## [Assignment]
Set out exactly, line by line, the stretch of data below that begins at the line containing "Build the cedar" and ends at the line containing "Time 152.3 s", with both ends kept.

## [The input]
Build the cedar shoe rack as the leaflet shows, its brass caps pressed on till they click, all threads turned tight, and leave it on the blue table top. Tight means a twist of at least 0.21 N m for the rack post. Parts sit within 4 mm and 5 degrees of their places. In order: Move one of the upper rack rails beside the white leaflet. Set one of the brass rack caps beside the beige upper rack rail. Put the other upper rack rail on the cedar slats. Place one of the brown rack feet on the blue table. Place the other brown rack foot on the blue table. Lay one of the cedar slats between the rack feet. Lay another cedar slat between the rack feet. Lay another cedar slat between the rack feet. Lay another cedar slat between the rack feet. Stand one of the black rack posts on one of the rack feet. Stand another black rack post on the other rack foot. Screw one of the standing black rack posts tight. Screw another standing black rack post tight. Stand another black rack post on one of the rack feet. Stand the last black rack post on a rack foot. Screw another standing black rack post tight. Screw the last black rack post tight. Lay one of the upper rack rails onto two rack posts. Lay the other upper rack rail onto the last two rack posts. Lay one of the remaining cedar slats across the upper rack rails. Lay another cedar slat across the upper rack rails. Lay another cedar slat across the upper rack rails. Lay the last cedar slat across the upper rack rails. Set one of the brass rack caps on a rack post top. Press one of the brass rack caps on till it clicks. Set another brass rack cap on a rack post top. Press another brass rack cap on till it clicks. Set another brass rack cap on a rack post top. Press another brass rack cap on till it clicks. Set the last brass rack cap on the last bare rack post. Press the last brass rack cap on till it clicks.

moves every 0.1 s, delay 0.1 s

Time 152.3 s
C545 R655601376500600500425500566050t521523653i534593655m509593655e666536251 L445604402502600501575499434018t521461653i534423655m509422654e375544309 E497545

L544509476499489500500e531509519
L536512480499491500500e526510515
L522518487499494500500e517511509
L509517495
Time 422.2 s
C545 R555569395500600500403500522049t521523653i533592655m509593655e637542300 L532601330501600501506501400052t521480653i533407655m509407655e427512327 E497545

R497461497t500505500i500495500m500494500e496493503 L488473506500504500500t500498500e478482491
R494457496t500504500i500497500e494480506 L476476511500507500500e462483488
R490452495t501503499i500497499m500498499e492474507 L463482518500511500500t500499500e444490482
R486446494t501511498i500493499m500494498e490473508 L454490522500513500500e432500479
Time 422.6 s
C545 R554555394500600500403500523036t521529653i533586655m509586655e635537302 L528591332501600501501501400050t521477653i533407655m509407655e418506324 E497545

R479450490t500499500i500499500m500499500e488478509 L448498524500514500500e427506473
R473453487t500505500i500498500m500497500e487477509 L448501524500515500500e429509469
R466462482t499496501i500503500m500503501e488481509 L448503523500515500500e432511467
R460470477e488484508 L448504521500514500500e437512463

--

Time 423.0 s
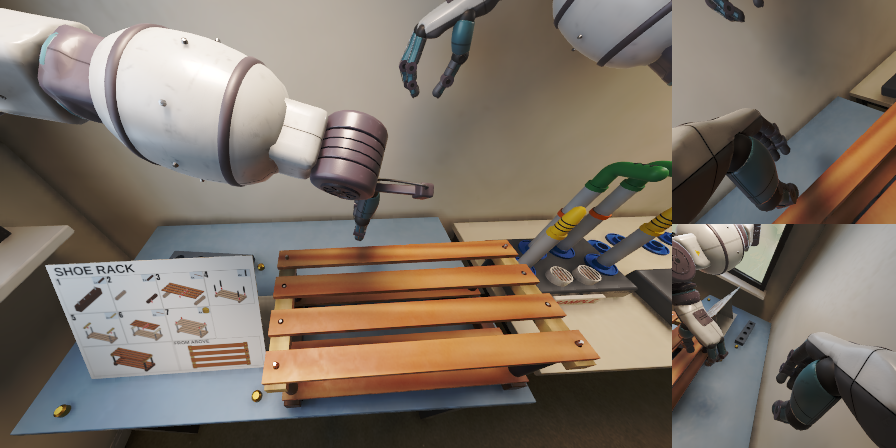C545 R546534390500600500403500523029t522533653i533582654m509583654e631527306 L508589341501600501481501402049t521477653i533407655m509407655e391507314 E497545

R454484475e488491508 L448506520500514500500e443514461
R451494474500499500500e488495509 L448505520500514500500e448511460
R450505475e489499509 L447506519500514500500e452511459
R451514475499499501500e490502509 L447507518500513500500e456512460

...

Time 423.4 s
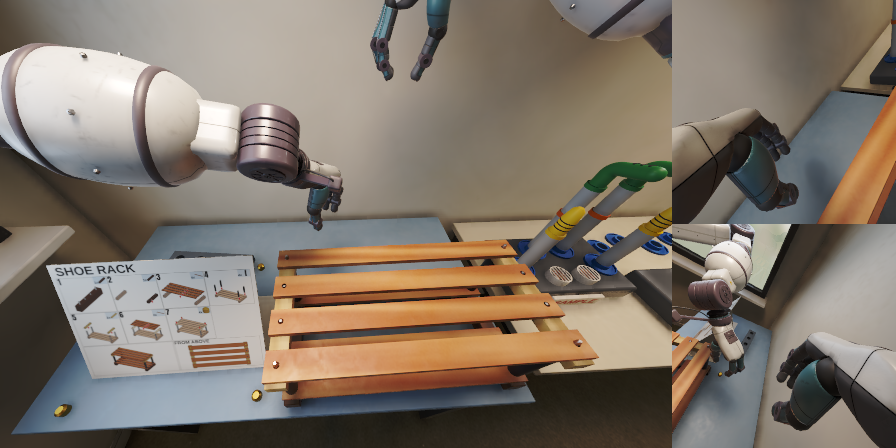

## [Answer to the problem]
Build the cedar shoe rack as the leaflet shows, its brass caps pressed on till they click, all threads turned tight, and leave it on the blue table top. Tight means a twist of at least 0.21 N m for the rack post. Parts sit within 4 mm and 5 degrees of their places. In order: Move one of the upper rack rails beside the white leaflet. Set one of the brass rack caps beside the beige upper rack rail. Put the other upper rack rail on the cedar slats. Place one of the brown rack feet on the blue table. Place the other brown rack foot on the blue table. Lay one of the cedar slats between the rack feet. Lay another cedar slat between the rack feet. Lay another cedar slat between the rack feet. Lay another cedar slat between the rack feet. Stand one of the black rack posts on one of the rack feet. Stand another black rack post on the other rack foot. Screw one of the standing black rack posts tight. Screw another standing black rack post tight. Stand another black rack post on one of the rack feet. Stand the last black rack post on a rack foot. Screw another standing black rack post tight. Screw the last black rack post tight. Lay one of the upper rack rails onto two rack posts. Lay the other upper rack rail onto the last two rack posts. Lay one of the remaining cedar slats across the upper rack rails. Lay another cedar slat across the upper rack rails. Lay another cedar slat across the upper rack rails. Lay the last cedar slat across the upper rack rails. Set one of the brass rack caps on a rack post top. Press one of the brass rack caps on till it clicks. Set another brass rack cap on a rack post top. Press another brass rack cap on till it clicks. Set another brass rack cap on a rack post top. Press another brass rack cap on till it clicks. Set the last brass rack cap on the last bare rack post. Press the last brass rack cap on till it clicks.

moves every 0.1 s, delay 0.1 s

Time 152.3 s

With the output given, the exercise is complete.